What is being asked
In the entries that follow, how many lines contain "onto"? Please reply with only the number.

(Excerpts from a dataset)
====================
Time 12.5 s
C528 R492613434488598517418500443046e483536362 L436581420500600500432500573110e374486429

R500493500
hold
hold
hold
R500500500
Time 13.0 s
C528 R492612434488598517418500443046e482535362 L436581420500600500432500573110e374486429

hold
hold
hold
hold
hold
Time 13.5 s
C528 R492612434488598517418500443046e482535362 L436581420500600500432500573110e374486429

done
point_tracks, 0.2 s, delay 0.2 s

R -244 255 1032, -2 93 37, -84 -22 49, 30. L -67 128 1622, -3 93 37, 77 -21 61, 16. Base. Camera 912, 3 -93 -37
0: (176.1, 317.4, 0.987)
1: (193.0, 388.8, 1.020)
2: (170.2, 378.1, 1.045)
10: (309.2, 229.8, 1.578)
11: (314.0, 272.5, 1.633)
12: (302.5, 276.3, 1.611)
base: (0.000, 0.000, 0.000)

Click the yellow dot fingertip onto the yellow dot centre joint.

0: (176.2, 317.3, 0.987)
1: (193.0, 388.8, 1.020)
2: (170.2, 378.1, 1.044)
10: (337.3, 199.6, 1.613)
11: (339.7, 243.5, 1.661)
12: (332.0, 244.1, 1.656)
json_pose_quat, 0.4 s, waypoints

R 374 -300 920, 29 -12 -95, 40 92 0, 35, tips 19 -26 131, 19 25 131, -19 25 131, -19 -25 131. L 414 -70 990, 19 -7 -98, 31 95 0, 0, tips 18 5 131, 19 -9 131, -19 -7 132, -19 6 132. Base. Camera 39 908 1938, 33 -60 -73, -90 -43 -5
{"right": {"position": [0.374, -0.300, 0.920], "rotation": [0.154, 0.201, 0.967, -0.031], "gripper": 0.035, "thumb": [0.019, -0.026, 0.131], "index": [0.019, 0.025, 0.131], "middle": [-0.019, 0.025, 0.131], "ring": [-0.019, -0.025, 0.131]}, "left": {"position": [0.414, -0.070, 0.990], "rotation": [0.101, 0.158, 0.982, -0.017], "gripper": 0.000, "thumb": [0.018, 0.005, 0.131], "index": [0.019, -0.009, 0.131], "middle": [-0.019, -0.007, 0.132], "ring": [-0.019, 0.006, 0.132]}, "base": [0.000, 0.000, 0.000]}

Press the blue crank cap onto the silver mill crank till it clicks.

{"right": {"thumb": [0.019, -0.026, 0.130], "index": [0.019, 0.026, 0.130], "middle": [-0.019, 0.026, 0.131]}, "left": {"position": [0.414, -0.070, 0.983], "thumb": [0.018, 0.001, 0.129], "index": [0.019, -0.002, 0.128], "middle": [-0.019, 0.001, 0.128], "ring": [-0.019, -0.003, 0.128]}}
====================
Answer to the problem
2